Было темно. Ужасно темно. И невозможно ничего видеть.
Всего в нескольких дециметрах над ним находилась крыша, и, пытаясь принять вертикальное положение, он довольно болезненно ударился о нее головой, но не настолько сильно, чтобы это давало знать о себе, когда он вернулся в лежачее положение снова.
Его руки были связаны за спиной под острым углом, что само по себе порождало достаточное неудобство, и вдобавок столь крепко, что это причиняло дополнительные страдания.
– Вильям?
Это была Жанин.
И она находилась совсем близко.
– Вильям, что происходит?
Он слышал ее дыхание. Напряженное и прерывистое, словно ее мучила боль, или душили слезы, или то и другое вместе. И при каждом вдохе он ощущал ее напротив себя и понял, что они лежат вплотную друг к другу в узком пространстве, где места едва хватало для них двоих. Ее ноги находились под углом к его собственным, а спина – напротив его груди. И каждый раз, когда их тела соприкасались, он чувствовал, что она дрожит.
И не от боли.
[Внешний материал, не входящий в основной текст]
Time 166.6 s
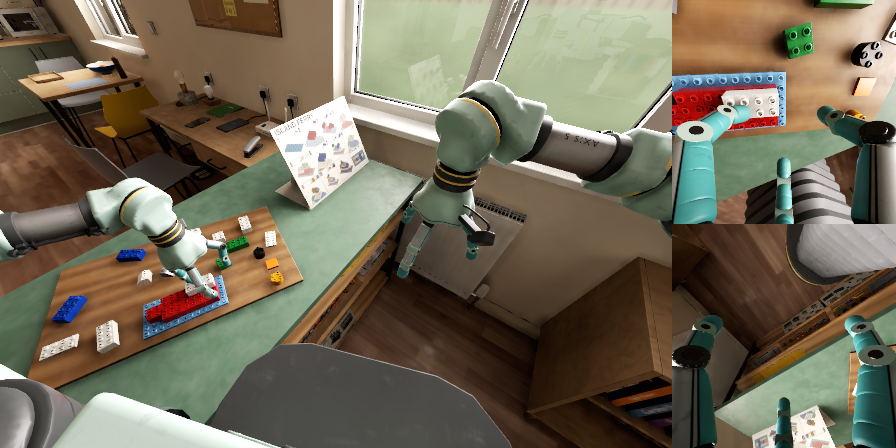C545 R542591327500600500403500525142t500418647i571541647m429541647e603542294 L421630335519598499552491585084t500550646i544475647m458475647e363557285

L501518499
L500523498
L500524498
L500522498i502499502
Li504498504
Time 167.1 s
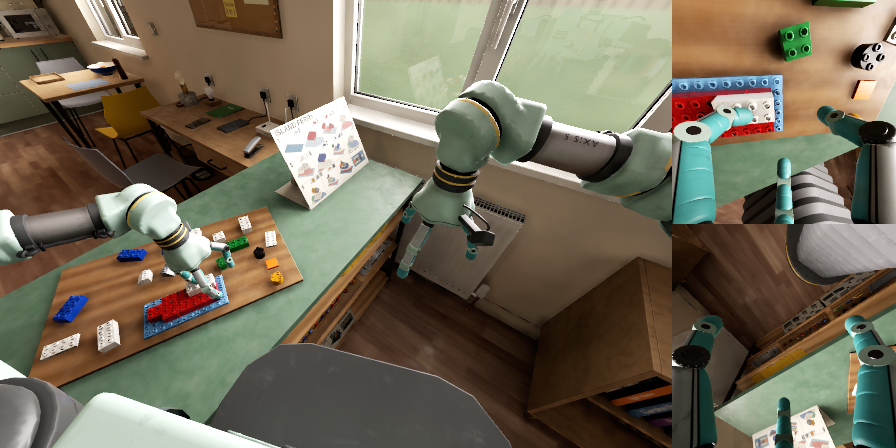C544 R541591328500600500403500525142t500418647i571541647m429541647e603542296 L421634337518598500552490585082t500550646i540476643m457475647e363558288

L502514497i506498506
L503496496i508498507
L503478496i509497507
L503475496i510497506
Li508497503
Скорее речь шла о панике.
– Я не могу двигаться, – сказала она. – Не могу дышать.
Говорила деловито и быстро. И голосом, наполненным смертельным страхом.
– Дыши спокойнее, – сказал он спокойно и тихо. – Тебе видно что-нибудь?
Она не ответила. Не знала, что сказать. Не хотела ничего знать.
– Жанин? Жанин, где твои руки? Ты чувствуешь что-нибудь вокруг себя?
Она слушала его, хотела успокоиться и одновременно не хотела, словно какая-то ее часть считала панику другом, способным помочь, и боялась остаться связанной навечно, если избавится от нее.
Жанин многое могла вытерпеть. Не боялась высоты, физической боли. Со многим умела справляться, но только не с малым пространством, ощущением, что она не может дышать, пусть это и не соответствовало действительности, как будто кто-то держал ее под водой и давил, давил вниз. Так бывает, когда человек начинает паниковать заранее, хотя ему прекрасно известно, что у него осталось еще много воздуха.
– Мои руки связаны за спиной, – сообщила она. – Мне кажется, у меня кровь течет.